Instructor's Teaching Experience

This play is confusing and chaotic, without a plot. My students were resistant at first. However, my second day teaching, we laser focused on Julia’s speech in the second act and it was a really good for both close reading (this is a very metaphoric section and a beautiful depiction of internalized misogyny) AND for looking at how performance and set decisions can change the way we read a scene, so it was really good for examining the role of performance.

Classroom Strategies

This is a three-act play, so I broke it up to focus on one act per day.

ACT I: For the first act, we start by a discussion of the first line: “My husband married me to have a constant reminder of how loathsome women are.” By this point in the semester, we’d had multiple opportunities to discuss Feminism and various moments in Feminist history. We use this first to both discuss how this line works as an opening, but also how this first scene presents Fufu, how she presents herself, and what the relationship between her and the two characters she spends most of Act I with.

I give a brief intro to Fornés and Fefu. My Intro PowerPoint is below. Many of the quotes about the play come straight from an interview between Bonnie Marranca and Fornés that is published with my copy of the play. The interview is published, in part, on American Theatre. During this intro to the play, I tell them it is considered a Feminist play, but we discuss why it is difficult to parse because it is a 70s play about a group of women in 1935. So, we talk about what is different between 1935 feminism and 70s feminism and, since we’re at it, feminism in our own time.

Finally, we break into groups and try to create character descriptions for the other seven women in the play.

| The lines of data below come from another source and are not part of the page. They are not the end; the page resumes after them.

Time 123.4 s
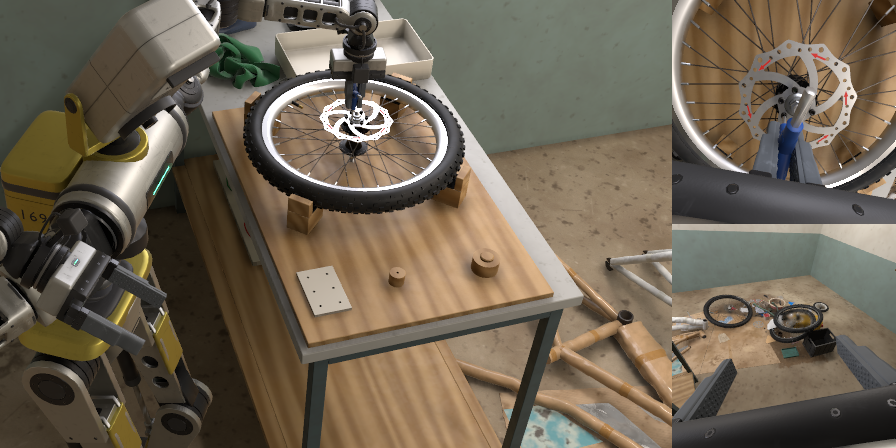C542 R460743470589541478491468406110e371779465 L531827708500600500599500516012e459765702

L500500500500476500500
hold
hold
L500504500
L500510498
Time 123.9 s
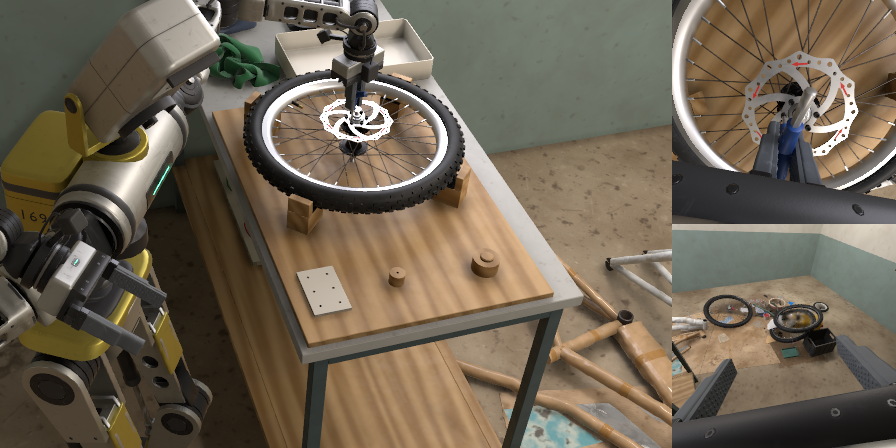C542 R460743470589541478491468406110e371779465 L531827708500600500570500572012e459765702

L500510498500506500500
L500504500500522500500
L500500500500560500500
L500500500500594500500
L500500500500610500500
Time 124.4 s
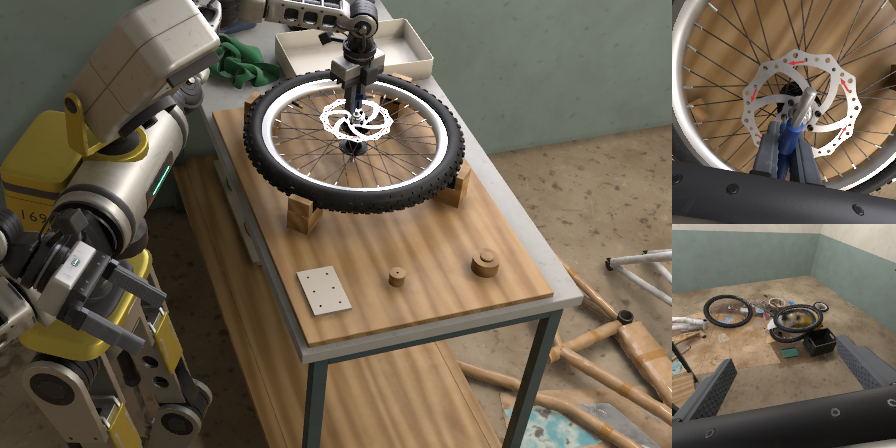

ACT II: Act II is fun. It’s where the play gets formally interesting, because the audience moves from room to room and each of the four scenes are played simultaneously, four times, for each part of the audience. The audience experiences it in various orders. And so, we have to begin the discussion by contemplating why, how, and what the effect of this on the audience is. This is a great opportunity to discuss staging and ‘ingenuity’ by necessity. I tell them about Fornés’ first performance venue – an apartment in New York, where she liked the ‘backstage’ areas more than the main performance space. Then we look at pictures of Adam Rigg’s 2019 set design for Theater for a New Audience (some images on the PowerPoint below). We look at the logistics of the space, we discuss how sound travels, the experience of walking through this set.

Then we hyper focus on Julia’s monologue (the bedroom). I ask them to read the stage directions and tell me how they would stage this scene. Then I show them how Rigg designed the set, putting Julia below stage, and using headphones to communicate with the audience. If you’d like to see pictures click here or you can read the Playbill Behind the Scenes article. Because of this design, Julia is necessarily immobile. Then we watch the scene in a performance that happened at the Frank Lloyd Wright Hollyhock House (time 55:05-1:04:40), which is a very mobile and active and loud performance of the scene. We then compare, discussing how each version interprets the scene.

Act III: Act III begins with the women practicing their speeches for a teaching conference. We briefly discuss what a teaching philosophy is, I use mine to explain, and in groups they begin the class by reading a character’s presentation and rewriting it into a contemporary teaching philosophy.

Then, because Emma’s teaching philosophy is performance, we spend the rest of the class performing. I give them ten minutes to search the halls of the building and my office for props that they can use to perform a brief scene. When they return, we talk about dramaturgy and direction. Each group has a person who is the designated director/dramaturg whose responsibility it is to explain their artistic choices and how the props they found helped them make performance decisions. The rest of the group performs, and it’s fun.